Questo frammento è tolto dalla cantica giovanile Appressamento della morte, composta dall'autore il 1816, e pubblicata da Zanino Volta, Milano, Hoepli, 1880. Ma il Leopardi riducendolo nella forma presente, sostituì a sè stesso, « volto a cercare eccelsa meta, »> una donna « volta all'amorosa meta, » e ne corresse la dicitura quasi verso per verso. Così staccato com'è, il frammento può riguardarsi come una breve allegoria per adombrare la fallacia delle speranze umane. Il contrasto fra la letizia della donna e la serenità del cielo da una parte, e l'abbuiarsi dell'aria e il sorgere della tempesta dall'altra, è vivacissimo.
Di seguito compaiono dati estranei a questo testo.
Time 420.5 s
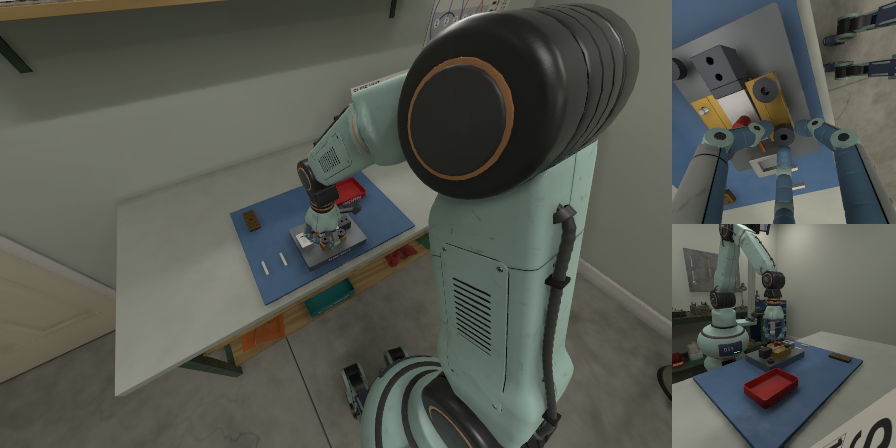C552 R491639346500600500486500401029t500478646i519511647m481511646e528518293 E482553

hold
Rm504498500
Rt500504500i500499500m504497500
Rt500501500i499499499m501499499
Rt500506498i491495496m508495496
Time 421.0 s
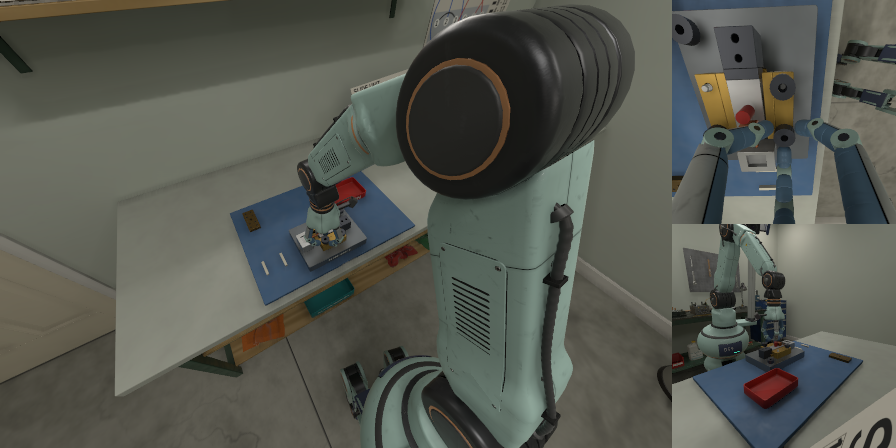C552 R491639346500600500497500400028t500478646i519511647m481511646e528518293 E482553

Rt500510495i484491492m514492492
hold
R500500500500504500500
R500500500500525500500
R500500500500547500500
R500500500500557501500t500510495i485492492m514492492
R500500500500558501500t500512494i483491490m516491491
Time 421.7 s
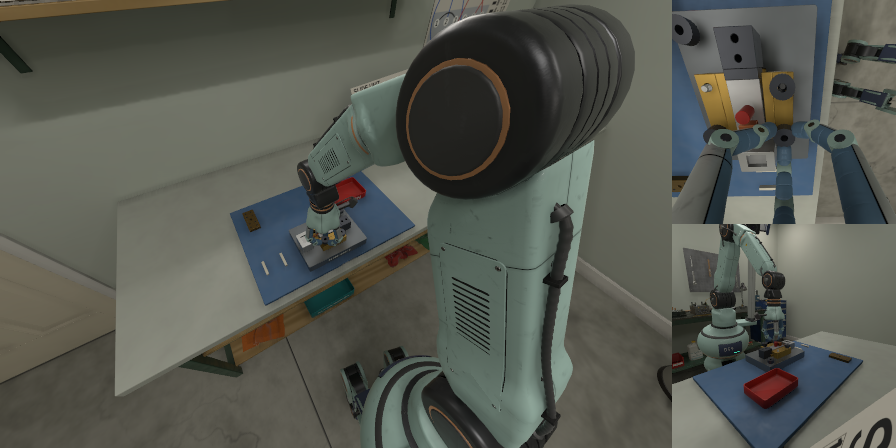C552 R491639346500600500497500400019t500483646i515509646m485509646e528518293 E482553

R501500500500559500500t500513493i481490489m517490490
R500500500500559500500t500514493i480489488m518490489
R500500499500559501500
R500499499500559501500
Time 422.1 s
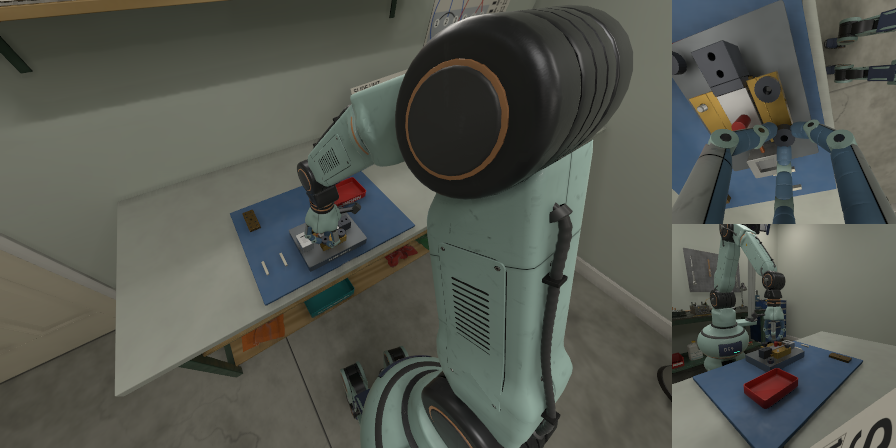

La descrizione poi della burrasca mi sembra delle più vere e insieme delle più originali che siano state fatte dai poeti, in mezzo a tante e tante che se ne hanno.

Soggiungiamo qui il passo corrispondente della Cantica, perchè i giovani possano fare il confronto fra ambedue, e vedere come l'arte della lima in mano del Leopardi già maturo cambiasse in oro l'argento e talora il piombo del primo abbozzo giovanile :

Era morta la lampa in Occidente,

E queto 'l fumo sopra i tetti e queta
De cani era la voce e de la gente:

Quand' i' volto a cercare eccelsa meta,
Mi ritrova' in mezzo a una gran landa,
Bella, che vinto è 'ngegno di poeta.

Spandeva suo chiaror per ogni banda
La sorella del sole, e fea d'argento
Gli arbori ch'a quel loco eran ghirlanda.
I rami folti gian cantando al vento,
E'l mesto rosignol che sempre piagne
Diceva tra le frasche suo lamento.

Chiaro apparian da lungi le montagne,
E'l suon d'un ruscelletto che correa
Empiea 'l ciel di dolcezza e le campagne.
Fiorita tutta la piaggia ridea,

E un'ombra vaga ne la valle bruna
Giù d'una collinetta discendea.

Sprezzando ira di gente e di fortuna
Pel muto calle i' gia da me diviso,
Cui vestia 'l lume della bianca luna.
Quella vaghezza rimirando fiso,
Sentia l'auretta che gli odori spande,
Mollissima passarmi sopra 'l viso.

Se lieto i' fossi è van che tu dimande.
Grand' era 'l ben ch'aveva, ed era 'l bene
Onde speme nutria, di quel più grande.